Now, with a new 18-hole championship course designed by Oregonian Dan Hixson, there is even more reason to visit. “When I first started coming here, I was just dumbstruck by the stark beauty, with views not obscured by trees,” Hixson says, showing off the 7,360-yard, links-style layout that opened this spring on the 236-acre site. “I live in Portland and it’s very pretty, with views of Mount Hood and down into the river valley. But you don’t have the open vistas look you do here.” Hixson took full advantage of the expansive, rolling site, with undulating greens and dramatic bunker faces that boast plenty of vertical cleavage thanks to the porous loess soil deposited by the ancient Missoula floods.

“We tried to build a big, rolling, tumbling type golf course because the scale was such that on a lot of holes you didn’t want to build a little bump here and there,” explains Hixson. “Our property had a lot of big, heaving, rolling bumps of five, six, seven feet and those dictated how big the greens would be and how big the bunkers would be.” Some of those bunkers appear on holes four and five—a pair of par-fours that draw a great deal of attention because of their dramatic contrast. The fourth, a delicate, 390-yard par four, is reachable when it plays downwind, while the fifth stretches almost 100 yards longer and bares its fangs when playing into the wind. The par-five seventh also turns heads because of a large punchbowl green that leaves first timers anxious to re-putt.

The finishing holes offer some of the most stunning vistas. The elevated tee on the par-four seventeenth features an uphill second shot, with views of the Blue Mountains. On No. 18, not only can one take in much of the course, but the Walla Walla vineyards as well. “To me it’s the perfect fi nish of a course called Wine Valley,” says Hixson, whose first course, Bandon Crossing in Bandon, Ore., was named one of Golf Magazine’s Top 10 Courses You Can Play in 2007.
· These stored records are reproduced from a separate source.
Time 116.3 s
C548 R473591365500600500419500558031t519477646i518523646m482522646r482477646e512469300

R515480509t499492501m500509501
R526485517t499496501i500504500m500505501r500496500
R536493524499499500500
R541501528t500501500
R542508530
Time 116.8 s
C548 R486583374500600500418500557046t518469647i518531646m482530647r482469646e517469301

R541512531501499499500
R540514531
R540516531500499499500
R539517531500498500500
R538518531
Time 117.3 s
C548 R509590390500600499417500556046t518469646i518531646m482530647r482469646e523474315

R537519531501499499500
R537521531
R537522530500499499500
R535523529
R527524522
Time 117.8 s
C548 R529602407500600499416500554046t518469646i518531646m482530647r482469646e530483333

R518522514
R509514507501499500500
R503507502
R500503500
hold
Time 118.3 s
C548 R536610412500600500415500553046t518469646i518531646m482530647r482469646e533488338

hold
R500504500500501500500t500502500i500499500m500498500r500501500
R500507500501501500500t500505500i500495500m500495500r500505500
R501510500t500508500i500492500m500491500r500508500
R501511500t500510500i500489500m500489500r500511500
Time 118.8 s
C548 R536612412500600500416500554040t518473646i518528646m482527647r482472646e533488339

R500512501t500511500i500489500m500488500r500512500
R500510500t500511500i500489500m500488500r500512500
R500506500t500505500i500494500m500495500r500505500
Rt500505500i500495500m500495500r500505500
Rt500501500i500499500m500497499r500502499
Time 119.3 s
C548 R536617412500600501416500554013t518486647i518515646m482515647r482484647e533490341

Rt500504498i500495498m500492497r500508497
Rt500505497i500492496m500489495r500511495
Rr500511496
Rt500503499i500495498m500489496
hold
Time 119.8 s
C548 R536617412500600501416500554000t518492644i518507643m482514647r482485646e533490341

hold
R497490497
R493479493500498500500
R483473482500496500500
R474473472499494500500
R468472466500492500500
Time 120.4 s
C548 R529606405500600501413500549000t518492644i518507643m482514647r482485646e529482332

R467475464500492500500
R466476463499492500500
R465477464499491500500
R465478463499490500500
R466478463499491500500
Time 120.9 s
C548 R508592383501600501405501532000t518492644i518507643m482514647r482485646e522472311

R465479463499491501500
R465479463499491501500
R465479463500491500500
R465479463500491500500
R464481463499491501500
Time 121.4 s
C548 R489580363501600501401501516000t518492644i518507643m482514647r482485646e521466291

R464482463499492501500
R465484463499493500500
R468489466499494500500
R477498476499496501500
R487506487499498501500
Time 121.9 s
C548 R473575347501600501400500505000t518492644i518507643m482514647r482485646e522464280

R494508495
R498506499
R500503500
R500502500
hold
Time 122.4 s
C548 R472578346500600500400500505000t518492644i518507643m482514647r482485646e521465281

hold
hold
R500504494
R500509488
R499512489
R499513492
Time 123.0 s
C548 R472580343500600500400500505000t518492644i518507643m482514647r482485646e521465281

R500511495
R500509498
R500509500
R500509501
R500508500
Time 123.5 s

Because of the natural terrain, Hixson only moved around 100,000 cubic yards of dirt, but about 80 percent of that was for the driving range, and berms around the maintenance building and ponds.

So far the response has been positive, with low-handicappers discovering it’s a good test from the back tees, while those who aren’t hard-core golfers pleased at not having to negotiate major obstacles or carries. Developers also found the right marriage on fees, with prices reasonable at $30-$75 a round.

In addition, the master land plan laid out by Colorado’s Redstone International will include up to 273 home sites, with construction expected to start in 2010.

While that development takes root, there seems to be nothing stopping the exponential growth of wineries. In addition to award-winning Syrahs, the fertile valley has produced some righteous cab-merlot blends, as well as a number of delightful chardonnays and Semillons.

In addition to the wineries, Walla Walla boasts more than 30 galleries and art studios, along with 14 sculptures and five murals within walking distance of one another. Old-growth maples shade Victorian homes along the side streets. The Fort Walla Walla Museum, Whitman Mission and Kirkman House Museum transport visitors back to the 1800s. And I’ll bet you didn’t know the Walla Walla Symphony, which performs under the direction of Yaacov Bergmann at Cordiner Hall on the Whitman College campus, is the longest continuously operating symphony west of the Mississippi.

Contemporary music fans might also know the town from The Offspring hit, “Walla Walla,” a cautionary tale about the area’s historic hoosegow. Located on the outskirts of town, the correctional facility does nothing to detract from Walla Walla’s small-town charm.

The city recently earned the Great American Main Street Award and was named one of 12 Distinctive Destinations by the National Trust for Historic Preservation. Sunset magazine named Walla Walla the Best Main Street in the West and Best Wine Destination of the Year in 2005.

It’s hard to argue, especially when one turns the corner onto Main. The smell of caramel corn fi lls the air, even though Bright’s Candies, established in 1934, is yards away. Pretty sweet for a place on the way to nowhere.